It was the winter of 1970 when I slipped into the enchanted kingdom of pinball. I might as well have been living in a dark hole, those six months. A hole dug to my size right in the middle of an open meadow, where I just covered myself, putting a lid on all sound. Not a thing engaged me. When evening rolled around I'd wake up, bundle up in my coat, and have myself a time off in a corner of the game center.
I'd finally found myself a three-flipper "Spaceship" exactly like the one at J's Bar. When I put in a coin and pressed the play button, the machine would raise its targets to such a succession of noises it'd almost start shaking. Then the bonus light would go out, the six digits of the scoreboard would return to zero, and the first ball would spring into the lane. An endless stream of coins fed into the machine, until one month later, a chill and rainy evening in early winter, my score soared to six figures like a hot-air balloon after the last sandbag is tossed overboard.
I wrestled my trembling fingers away from the flipper buttons, leaned back against the wall, drank my ice-cold can of beer, and stared for the longest time at those six digits registered on the scoreboard–105,220.
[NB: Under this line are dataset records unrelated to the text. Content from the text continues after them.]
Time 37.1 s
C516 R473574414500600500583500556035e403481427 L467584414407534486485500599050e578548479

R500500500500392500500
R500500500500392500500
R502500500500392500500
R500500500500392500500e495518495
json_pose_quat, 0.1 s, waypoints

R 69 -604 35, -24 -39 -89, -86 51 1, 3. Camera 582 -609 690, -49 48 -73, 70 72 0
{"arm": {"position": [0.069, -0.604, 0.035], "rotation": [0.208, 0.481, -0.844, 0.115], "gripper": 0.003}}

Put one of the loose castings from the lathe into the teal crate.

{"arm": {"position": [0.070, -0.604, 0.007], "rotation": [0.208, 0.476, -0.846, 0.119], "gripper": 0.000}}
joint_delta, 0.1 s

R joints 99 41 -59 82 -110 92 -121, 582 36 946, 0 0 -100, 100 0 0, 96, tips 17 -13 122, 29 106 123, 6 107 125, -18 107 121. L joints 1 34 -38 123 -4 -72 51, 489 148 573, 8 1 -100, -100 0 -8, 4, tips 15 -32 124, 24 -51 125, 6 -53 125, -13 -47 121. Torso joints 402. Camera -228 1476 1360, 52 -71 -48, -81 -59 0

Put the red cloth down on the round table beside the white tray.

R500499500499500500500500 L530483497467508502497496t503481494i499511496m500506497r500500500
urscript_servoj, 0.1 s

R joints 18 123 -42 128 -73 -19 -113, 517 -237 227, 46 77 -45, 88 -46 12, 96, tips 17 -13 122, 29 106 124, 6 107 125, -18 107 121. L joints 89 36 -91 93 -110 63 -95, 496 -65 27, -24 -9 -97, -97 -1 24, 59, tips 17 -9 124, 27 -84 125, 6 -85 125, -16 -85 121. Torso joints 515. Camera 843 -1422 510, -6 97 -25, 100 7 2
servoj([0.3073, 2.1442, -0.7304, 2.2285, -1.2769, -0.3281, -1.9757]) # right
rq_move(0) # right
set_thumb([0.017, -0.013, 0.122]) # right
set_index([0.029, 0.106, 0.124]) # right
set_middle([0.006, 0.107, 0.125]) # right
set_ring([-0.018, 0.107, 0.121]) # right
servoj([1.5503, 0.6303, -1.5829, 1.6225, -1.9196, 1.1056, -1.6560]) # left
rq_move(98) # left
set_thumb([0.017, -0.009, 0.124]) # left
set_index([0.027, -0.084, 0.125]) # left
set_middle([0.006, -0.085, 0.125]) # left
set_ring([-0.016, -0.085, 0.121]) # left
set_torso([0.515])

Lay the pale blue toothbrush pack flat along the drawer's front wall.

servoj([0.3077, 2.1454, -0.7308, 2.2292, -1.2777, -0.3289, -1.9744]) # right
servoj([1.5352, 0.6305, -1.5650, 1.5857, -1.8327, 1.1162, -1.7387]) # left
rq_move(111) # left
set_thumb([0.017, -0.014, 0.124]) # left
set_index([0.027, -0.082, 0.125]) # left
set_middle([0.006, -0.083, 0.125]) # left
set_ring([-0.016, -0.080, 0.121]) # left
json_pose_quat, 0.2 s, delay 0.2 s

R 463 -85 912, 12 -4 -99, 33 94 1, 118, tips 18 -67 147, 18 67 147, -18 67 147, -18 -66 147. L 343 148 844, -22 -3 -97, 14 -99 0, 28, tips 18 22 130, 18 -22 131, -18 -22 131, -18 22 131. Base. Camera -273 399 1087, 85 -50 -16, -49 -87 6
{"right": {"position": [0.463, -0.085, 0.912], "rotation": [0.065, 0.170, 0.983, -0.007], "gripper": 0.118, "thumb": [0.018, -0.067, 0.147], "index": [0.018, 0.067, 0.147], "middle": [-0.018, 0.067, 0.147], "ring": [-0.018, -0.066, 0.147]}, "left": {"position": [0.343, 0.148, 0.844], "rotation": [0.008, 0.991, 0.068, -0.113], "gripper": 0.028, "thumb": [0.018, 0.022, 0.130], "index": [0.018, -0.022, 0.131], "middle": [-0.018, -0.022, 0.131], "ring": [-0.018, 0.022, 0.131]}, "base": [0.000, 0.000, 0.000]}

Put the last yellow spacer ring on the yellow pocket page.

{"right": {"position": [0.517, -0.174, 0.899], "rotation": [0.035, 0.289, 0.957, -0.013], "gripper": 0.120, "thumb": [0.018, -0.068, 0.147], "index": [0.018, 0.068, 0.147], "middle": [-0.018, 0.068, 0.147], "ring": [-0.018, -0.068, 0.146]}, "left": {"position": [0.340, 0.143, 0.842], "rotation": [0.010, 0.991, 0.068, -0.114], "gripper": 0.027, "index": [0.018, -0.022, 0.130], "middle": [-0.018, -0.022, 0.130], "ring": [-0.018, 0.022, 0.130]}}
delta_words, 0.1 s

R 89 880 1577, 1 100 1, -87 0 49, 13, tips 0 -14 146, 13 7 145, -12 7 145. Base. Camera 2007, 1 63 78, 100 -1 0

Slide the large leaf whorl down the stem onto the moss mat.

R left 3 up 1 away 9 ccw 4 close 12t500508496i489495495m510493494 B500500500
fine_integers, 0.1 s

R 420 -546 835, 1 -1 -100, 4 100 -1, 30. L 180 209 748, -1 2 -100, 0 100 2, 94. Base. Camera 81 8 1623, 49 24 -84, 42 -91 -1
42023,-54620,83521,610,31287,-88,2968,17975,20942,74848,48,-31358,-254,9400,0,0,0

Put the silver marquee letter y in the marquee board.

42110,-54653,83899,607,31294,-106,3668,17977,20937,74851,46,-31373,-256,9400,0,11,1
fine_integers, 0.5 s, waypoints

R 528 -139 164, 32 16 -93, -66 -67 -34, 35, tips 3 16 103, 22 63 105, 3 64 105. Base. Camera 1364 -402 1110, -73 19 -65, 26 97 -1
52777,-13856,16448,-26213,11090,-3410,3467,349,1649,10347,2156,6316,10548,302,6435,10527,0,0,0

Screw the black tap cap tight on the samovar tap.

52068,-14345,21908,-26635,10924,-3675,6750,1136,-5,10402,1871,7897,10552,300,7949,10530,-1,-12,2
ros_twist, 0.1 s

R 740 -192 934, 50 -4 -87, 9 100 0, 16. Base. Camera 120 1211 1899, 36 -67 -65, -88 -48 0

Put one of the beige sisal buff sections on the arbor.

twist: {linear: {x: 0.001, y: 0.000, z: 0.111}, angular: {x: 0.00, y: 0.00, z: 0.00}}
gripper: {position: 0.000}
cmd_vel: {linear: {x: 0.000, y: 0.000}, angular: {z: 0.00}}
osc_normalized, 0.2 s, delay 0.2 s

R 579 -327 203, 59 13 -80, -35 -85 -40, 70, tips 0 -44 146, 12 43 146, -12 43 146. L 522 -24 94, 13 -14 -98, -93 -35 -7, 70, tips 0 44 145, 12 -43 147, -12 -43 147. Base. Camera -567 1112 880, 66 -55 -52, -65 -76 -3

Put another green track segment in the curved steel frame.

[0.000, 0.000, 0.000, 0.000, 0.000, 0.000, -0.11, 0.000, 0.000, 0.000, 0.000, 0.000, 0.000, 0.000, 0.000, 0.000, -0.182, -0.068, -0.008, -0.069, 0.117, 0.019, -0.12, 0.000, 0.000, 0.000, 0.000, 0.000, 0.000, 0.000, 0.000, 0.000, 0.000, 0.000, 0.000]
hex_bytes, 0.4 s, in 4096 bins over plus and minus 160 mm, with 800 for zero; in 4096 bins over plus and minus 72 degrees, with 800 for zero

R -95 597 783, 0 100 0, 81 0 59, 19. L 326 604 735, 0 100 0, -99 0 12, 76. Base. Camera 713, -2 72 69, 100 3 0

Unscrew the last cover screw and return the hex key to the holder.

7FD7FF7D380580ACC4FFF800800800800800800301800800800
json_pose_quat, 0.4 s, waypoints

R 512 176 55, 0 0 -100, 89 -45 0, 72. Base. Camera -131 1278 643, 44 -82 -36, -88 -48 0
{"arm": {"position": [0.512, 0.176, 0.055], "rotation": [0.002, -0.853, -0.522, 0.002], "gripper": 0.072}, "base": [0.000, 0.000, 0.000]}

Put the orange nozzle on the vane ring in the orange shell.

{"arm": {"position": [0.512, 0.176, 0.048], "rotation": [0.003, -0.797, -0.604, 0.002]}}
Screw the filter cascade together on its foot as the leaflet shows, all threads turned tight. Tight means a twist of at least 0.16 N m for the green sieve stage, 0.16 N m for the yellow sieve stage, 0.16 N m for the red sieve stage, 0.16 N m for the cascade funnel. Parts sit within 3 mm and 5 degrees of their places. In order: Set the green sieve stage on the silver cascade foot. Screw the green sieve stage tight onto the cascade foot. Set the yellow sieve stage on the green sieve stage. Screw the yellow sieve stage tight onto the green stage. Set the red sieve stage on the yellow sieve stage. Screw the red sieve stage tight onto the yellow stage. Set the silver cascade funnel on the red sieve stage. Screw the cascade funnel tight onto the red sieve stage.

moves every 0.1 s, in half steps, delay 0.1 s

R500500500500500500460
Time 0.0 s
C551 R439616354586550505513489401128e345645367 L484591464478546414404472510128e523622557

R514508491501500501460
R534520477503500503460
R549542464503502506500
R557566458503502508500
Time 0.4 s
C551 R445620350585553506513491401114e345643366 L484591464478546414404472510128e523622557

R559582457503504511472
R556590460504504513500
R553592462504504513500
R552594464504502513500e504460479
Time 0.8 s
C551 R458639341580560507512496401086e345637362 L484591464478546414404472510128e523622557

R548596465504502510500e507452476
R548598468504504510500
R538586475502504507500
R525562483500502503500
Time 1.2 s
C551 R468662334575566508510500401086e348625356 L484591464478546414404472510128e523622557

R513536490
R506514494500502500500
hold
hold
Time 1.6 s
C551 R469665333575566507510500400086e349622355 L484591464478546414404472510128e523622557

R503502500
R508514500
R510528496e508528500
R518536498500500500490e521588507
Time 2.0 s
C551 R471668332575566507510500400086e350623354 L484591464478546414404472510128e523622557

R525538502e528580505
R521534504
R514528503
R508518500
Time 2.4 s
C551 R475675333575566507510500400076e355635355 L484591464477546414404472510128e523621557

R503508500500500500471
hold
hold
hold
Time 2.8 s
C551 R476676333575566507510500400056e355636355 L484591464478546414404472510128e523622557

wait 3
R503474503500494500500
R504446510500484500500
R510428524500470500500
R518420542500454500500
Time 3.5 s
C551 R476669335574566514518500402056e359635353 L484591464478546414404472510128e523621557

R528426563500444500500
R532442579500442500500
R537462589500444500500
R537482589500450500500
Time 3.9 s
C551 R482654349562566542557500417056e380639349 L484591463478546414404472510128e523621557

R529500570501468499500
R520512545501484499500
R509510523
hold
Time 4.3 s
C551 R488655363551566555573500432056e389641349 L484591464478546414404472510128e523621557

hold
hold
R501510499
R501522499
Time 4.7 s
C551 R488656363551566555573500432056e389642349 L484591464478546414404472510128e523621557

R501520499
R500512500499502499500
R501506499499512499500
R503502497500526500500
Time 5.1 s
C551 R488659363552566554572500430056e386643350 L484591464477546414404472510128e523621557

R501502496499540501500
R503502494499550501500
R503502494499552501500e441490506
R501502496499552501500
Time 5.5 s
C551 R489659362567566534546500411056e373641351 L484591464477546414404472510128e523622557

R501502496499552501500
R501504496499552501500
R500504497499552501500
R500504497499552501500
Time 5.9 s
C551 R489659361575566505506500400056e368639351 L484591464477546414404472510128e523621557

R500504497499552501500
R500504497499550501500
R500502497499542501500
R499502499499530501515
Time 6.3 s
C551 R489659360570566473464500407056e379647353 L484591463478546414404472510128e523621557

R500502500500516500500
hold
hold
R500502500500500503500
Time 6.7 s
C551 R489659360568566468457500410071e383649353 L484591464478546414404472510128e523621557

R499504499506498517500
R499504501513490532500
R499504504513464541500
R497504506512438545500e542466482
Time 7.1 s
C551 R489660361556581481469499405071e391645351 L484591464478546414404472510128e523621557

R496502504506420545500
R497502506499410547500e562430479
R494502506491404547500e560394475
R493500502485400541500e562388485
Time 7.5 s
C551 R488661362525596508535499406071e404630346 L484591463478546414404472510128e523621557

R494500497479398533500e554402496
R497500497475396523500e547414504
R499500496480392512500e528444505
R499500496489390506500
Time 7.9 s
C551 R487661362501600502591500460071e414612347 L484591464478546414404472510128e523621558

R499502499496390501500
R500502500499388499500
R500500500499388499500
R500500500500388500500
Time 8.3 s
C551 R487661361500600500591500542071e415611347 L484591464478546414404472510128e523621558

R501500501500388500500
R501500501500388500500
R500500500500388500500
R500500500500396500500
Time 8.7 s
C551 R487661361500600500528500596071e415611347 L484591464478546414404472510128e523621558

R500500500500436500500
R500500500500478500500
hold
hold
That was the beginning of my brief honeymoon with the pinball machine. I hardly showed up at the university, and poured half the earnings from my part-time job into pinball. I became practiced in most techniques – hugging, passing, trapping, the stop shot – and soon enough it seemed someone would always be watching in the background when I played. A high school girl with bright red lipstick even came up and brushed her breast against my arm.
By the time I broke 150,000, winter had really set in. There I'd be, alone in the freezing, deserted game center, bundled up in my duffel coat, muffler wrapped around my neck up to my ears, grappling with the machine. The face I'd encounter from time to time in the restroom mirror looked lean and haggard. My skin was flaky. The last sip of each beer began to taste like lead. Cigarette butts scattered everywhere around my feet, I'd munch on a hot dog or something I'd keep thrust in my pocket.
She was great, though. That three-flipper "Spaceship" – only I understood her, and only she understood me. Whenever I pressed her replay button, she'd perk up with a little hum, click the six digits on the board to zero, then smile at me. I'd pull her plunger into position – not a fraction of an inch off – and let that gleaming silver ball fly up the lane onto the field. And while the ball was racing about, it was as if I were smoking potent hashish; my mind was set free.
All sorts of disconnected ideas floated into my head, then disappeared. All sorts of people drifted into view across the glass top over the field, then faded away. Like a two-way mirror to my dreams, the glass top reflected my own mind as it flickered in unison with the bumper and bonus lights.
It's not your fault, she said. To which I only kept shaking my head. You're not to blame, you gave it your all, didn't you?
No way, said I. Left flipper, top transfer, ninth target. Not even close. I didn't get a single thing right. I hardly moved a finger. But I could have, if I'd been on the ball.
There's only so much a person can do, she said.
Maybe so, said I, but that doesn't change a thing.
It'll always be that way. Return lane, trap, kick out, out hole, rebound, hugging, sixth target bonus light, 121,150.
It's over, she said, it's all over.
* * *
In February of the new year, she vanished. The game center was stripped clean, and the following month it had become an all-night doughnut shop.
The kind of place where girls in curtain-material uniforms brought you tasteless doughnuts on tasteless plates. There were high school students who parked their bikes out front and nighthawk cabbies, bar hostesses, and diehard hippies, all drinking coffee with the exact same bottomed-out expression. I ordered a cup of their awful coffee and a cinnamon doughnut, and asked the waitress if she knew anything about the game center.
She gave me a dirty look, the way she might have looked at a doughnut that had fallen on the floor.
"Game center?"
"The joint that was here up to just a little while ago."
"Haven't the foggiest," she said, shaking her head wearily. Nobody remembers a thing from the month before, that's the kind of town it was.
I roamed the streets in a blue funk. My three-flipper Spaceship was gone, and nobody knew where.
That's when I gave up pinball. When the time comes, everybody gives up pinball. Nothing more to it.